The only case a developer should set alert priority as anything but medium, is to set is as low priority. In no case should a management pack be sealed with any alert priority being set to high.

Operations Perspective

Alert priority can be an integral part of processing alerts. Whether a command channel is implemented, another System Center product is used (Orchestrator or Service Manager), or perhaps a 3rd party product connects to your environment; Alert priority should be one of the top 3 criteria in determining whether an alert should be processed.

Fortunately, most vendor management packs do set default alert priority to medium (or low). Hopefully the days are gone when some developers set default alert priority to high.

This means that you, as a SCOM administrator, can easily add alert priority as a criteria for alert processing. This can be accomplished by setting overrides for select alert-generating unit monitors and rules. In my opinion, the best way to go about this is to use MPViewer, because you can export the management pack to an Excel spreadsheet and hand that to the group that monitors the application for review.

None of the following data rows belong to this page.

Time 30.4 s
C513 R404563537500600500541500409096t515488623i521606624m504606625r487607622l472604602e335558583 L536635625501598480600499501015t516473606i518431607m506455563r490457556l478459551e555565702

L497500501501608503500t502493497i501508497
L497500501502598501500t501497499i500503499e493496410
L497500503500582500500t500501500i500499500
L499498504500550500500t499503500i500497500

Once the application group has reviewed the spreadsheet and selected the alerts in which they want to be notified on, they send it back and the SCOM team can set overrides on those workflows by updating alert priority to high. If your company employs the Advanced Operators role, then there is really nothing you need to do but provide them with the spreadsheet, because then you can assign a member of the application team the privilege to update alert priority based on their requirements and when they want. The latter will dramatically reduce administrative overhead, and overall this would reduce complexity of subscriptions.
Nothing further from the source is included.